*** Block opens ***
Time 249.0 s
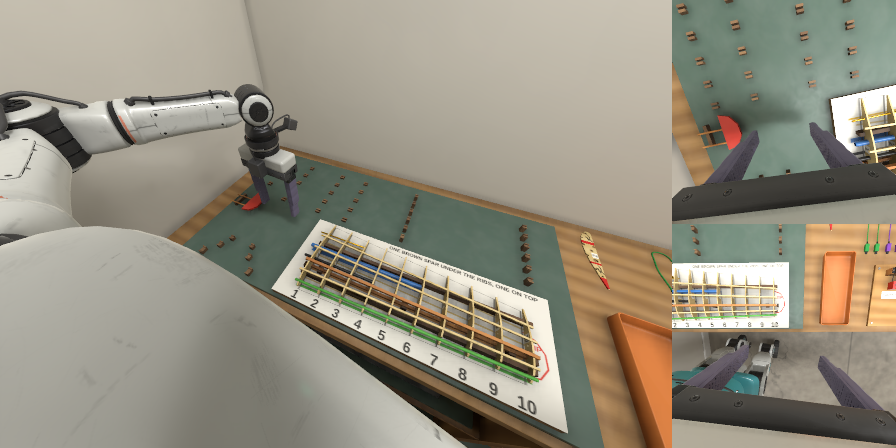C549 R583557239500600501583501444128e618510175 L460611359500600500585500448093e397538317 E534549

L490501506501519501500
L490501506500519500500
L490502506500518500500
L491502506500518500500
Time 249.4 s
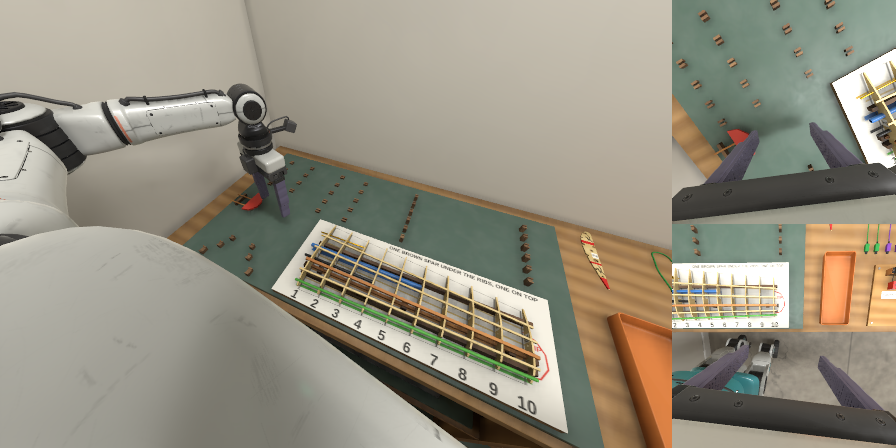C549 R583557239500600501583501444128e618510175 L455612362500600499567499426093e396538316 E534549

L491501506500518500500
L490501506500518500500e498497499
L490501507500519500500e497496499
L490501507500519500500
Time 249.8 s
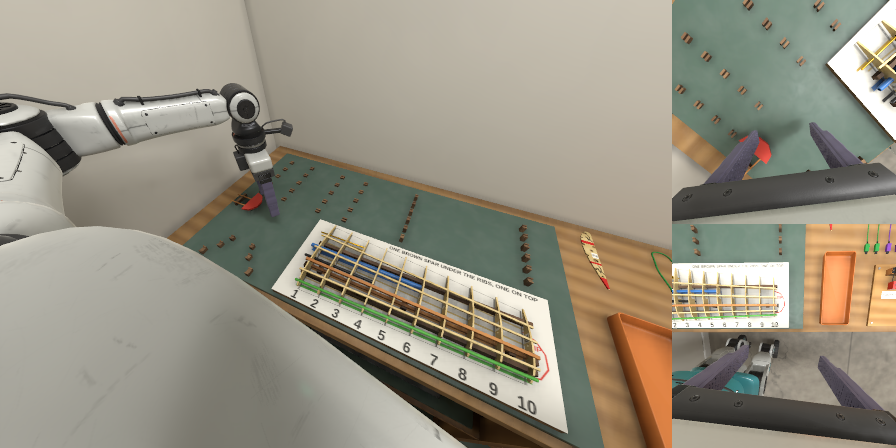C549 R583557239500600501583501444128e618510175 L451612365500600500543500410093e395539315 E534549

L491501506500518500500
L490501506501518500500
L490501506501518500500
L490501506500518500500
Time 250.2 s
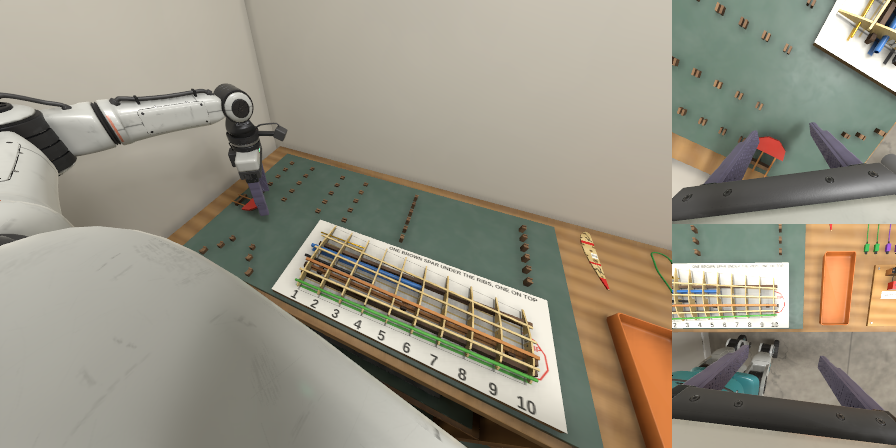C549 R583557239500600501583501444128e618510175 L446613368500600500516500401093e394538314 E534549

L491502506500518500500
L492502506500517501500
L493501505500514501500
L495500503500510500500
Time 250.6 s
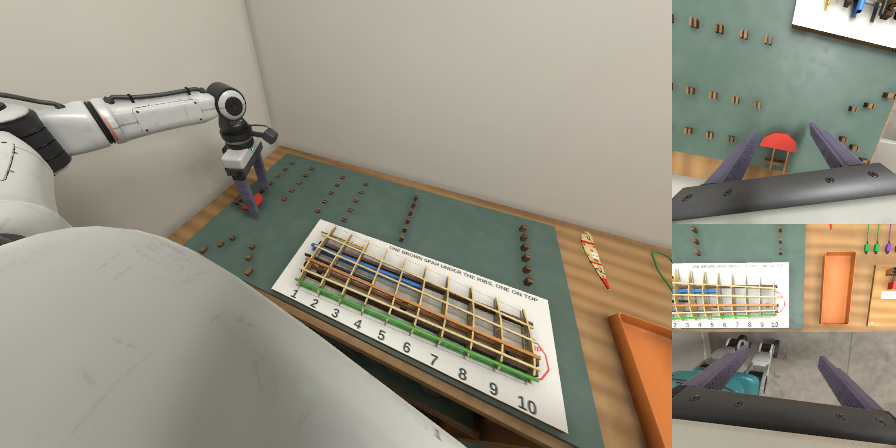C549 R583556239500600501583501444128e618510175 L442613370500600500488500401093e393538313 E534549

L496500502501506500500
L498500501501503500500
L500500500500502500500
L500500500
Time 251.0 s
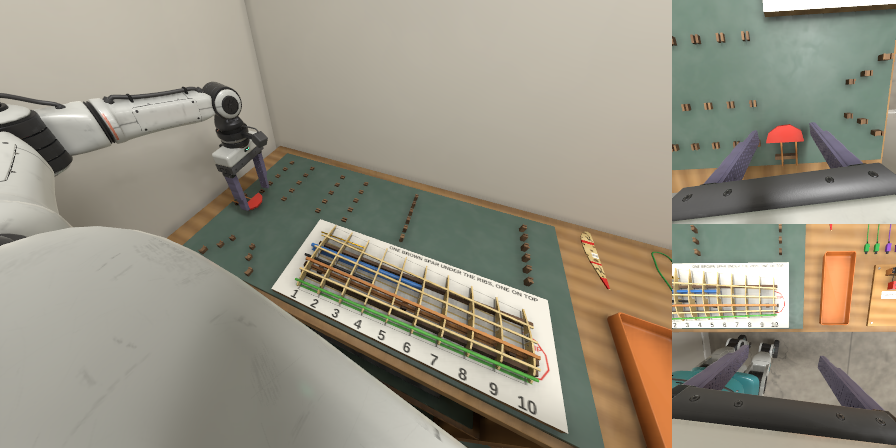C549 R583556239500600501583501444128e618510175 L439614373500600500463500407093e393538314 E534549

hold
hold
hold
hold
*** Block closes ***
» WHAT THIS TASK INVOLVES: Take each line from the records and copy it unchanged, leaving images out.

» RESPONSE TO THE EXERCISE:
Time 249.0 s
C549 R583557239500600501583501444128e618510175 L460611359500600500585500448093e397538317 E534549

L490501506501519501500
L490501506500519500500
L490502506500518500500
L491502506500518500500
Time 249.4 s
C549 R583557239500600501583501444128e618510175 L455612362500600499567499426093e396538316 E534549

L491501506500518500500
L490501506500518500500e498497499
L490501507500519500500e497496499
L490501507500519500500
Time 249.8 s
C549 R583557239500600501583501444128e618510175 L451612365500600500543500410093e395539315 E534549

L491501506500518500500
L490501506501518500500
L490501506501518500500
L490501506500518500500
Time 250.2 s
C549 R583557239500600501583501444128e618510175 L446613368500600500516500401093e394538314 E534549

L491502506500518500500
L492502506500517501500
L493501505500514501500
L495500503500510500500
Time 250.6 s
C549 R583556239500600501583501444128e618510175 L442613370500600500488500401093e393538313 E534549

L496500502501506500500
L498500501501503500500
L500500500500502500500
L500500500
Time 251.0 s
C549 R583556239500600501583501444128e618510175 L439614373500600500463500407093e393538314 E534549

hold
hold
hold
hold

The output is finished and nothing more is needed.